Personal information
- Full name: Cecil William Pettiona
- Date of birth: 7 March 1906
- Place of birth: South Melbourne, Victoria
- Date of death: 26 April 1987 (aged 81)
- Place of death: Glenorchy, Tasmania
- Height: 173 cm (5 ft 8 in)
- Weight: 73 kg (161 lb)

Playing career^{1}
- Years: Club / Games (Goals)
- 1927–1934: South Melbourne / 78 (15)
- 1936–1937: North Hobart / ? (?)
- 1938: Lefroy / ? (?)
- 1939–1941: North Launceston / ? (?)
- 1945: New Town / ? (?)
- ^{1} Playing statistics correct to the end of 1945.

= Cecil Pettiona =

Australian rules footballer (1906–1987)

Cecil William Pettiona (7 March 1906 – 26 April 1987) was an Australian rules footballer who played with South Melbourne in the Victorian Football League (VFL).

Pettiona, the son of a Sardinian migrant, was recruited locally by South Melbourne. He played as a half forward flanker and wingman. Over the course of eight seasons, Pettiona appeared in 78 games for South Melbourne. Injury kept him out of South Melbourne's 1933 premiership team.
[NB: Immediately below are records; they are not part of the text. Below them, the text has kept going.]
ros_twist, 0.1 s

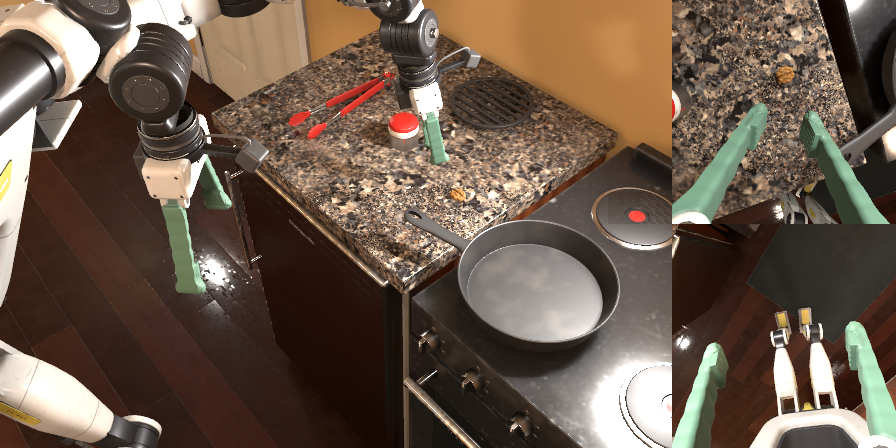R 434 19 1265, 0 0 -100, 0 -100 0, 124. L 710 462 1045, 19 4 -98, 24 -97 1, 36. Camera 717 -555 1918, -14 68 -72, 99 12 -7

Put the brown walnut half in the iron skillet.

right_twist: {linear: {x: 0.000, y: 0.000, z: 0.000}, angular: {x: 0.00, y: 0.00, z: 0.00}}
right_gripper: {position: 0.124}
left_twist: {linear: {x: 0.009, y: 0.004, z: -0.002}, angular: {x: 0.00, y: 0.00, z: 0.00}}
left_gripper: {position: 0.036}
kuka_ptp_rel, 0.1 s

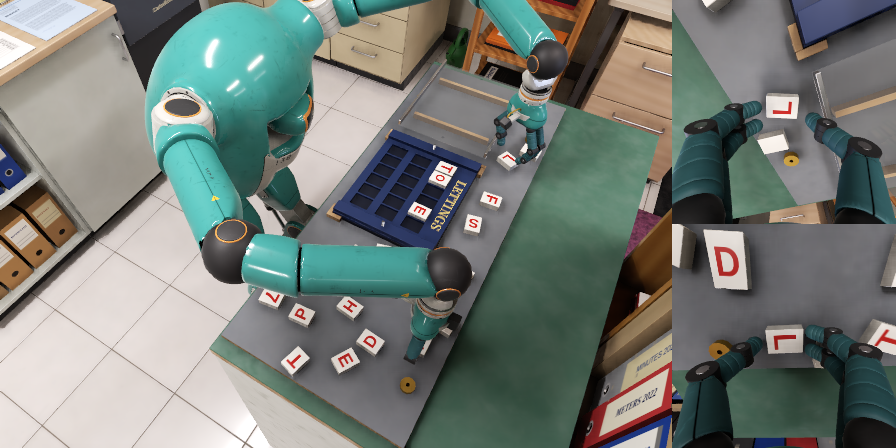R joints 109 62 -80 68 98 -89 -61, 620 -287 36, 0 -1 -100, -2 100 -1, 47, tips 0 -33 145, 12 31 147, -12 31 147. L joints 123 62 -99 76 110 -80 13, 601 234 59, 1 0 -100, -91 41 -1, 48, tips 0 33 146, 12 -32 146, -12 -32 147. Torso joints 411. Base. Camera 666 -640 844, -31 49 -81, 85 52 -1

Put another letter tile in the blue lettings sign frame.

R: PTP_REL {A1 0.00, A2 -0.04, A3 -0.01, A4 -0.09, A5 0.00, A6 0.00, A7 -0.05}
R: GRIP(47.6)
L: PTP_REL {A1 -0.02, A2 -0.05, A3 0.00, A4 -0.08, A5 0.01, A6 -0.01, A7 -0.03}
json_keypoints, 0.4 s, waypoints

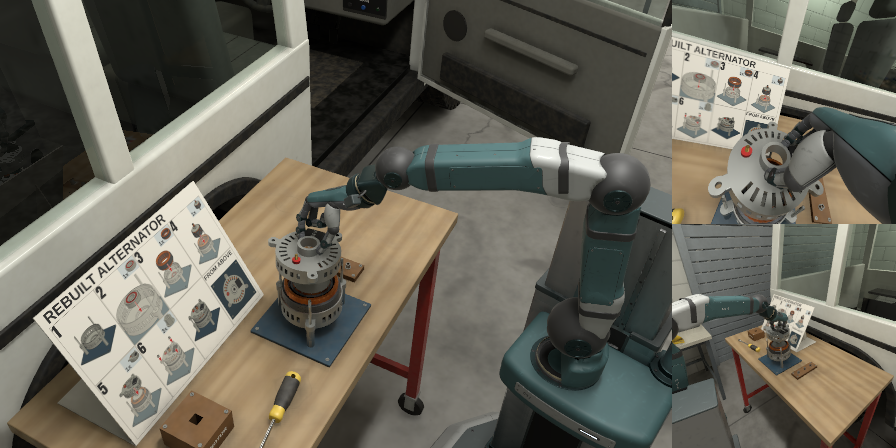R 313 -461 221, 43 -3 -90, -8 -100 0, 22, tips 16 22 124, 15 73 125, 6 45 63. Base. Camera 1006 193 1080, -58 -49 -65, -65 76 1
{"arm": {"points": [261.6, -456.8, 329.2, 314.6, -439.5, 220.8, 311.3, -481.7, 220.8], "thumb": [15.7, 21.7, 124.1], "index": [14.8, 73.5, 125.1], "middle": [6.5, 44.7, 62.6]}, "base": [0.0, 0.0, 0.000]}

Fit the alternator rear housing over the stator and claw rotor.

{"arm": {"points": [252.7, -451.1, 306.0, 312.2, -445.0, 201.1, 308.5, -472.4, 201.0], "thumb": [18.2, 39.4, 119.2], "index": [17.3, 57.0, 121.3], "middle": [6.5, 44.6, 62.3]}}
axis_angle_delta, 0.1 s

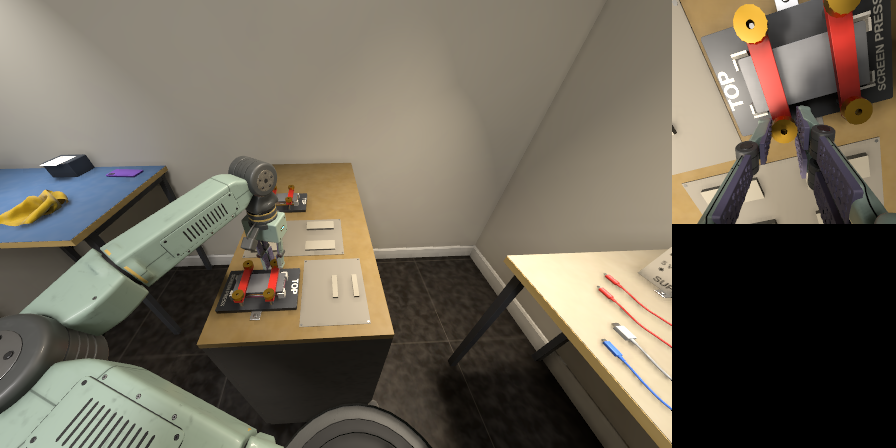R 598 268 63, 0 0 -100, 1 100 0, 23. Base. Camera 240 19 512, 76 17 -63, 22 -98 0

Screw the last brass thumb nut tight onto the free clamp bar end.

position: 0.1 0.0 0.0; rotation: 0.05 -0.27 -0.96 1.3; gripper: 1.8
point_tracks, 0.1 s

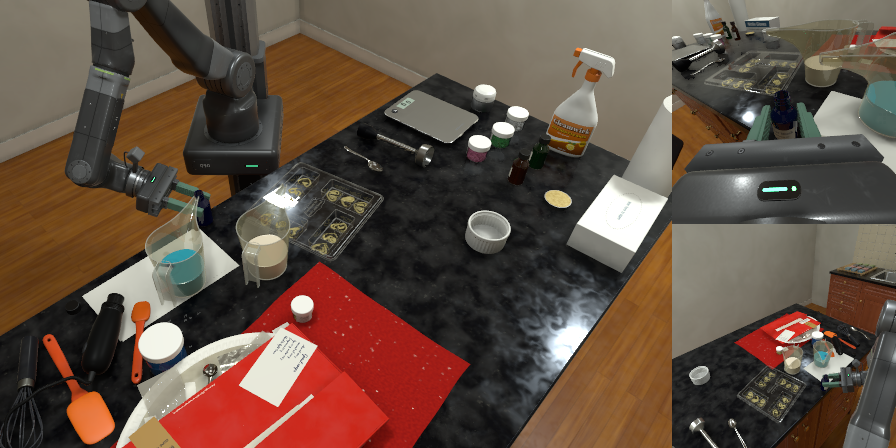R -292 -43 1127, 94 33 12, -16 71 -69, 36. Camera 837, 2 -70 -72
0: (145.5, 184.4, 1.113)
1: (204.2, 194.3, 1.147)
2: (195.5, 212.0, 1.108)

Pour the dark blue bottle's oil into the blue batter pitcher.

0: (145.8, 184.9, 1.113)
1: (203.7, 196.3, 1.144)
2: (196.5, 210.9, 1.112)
Pettiona spent the next part of his career in Tasmania. He was playing coach of the North Hobart side which won both the TANFL premiership and Tasmanian State Premiership in 1936. He led them to the grand final again in 1937, but on this occasion they were defeated by Lefroy, the club he would play for the following year. In 1939 he went to North Launceston as playing coach, where he remained for three seasons. He next coached Long Beach, before joining New Town in 1945, as captain-coach.

Pettiona was an accomplished athlete, winning the 1931 Wangaratta Gift.

His nephew, Charlie Pettiona, also played for South Melbourne.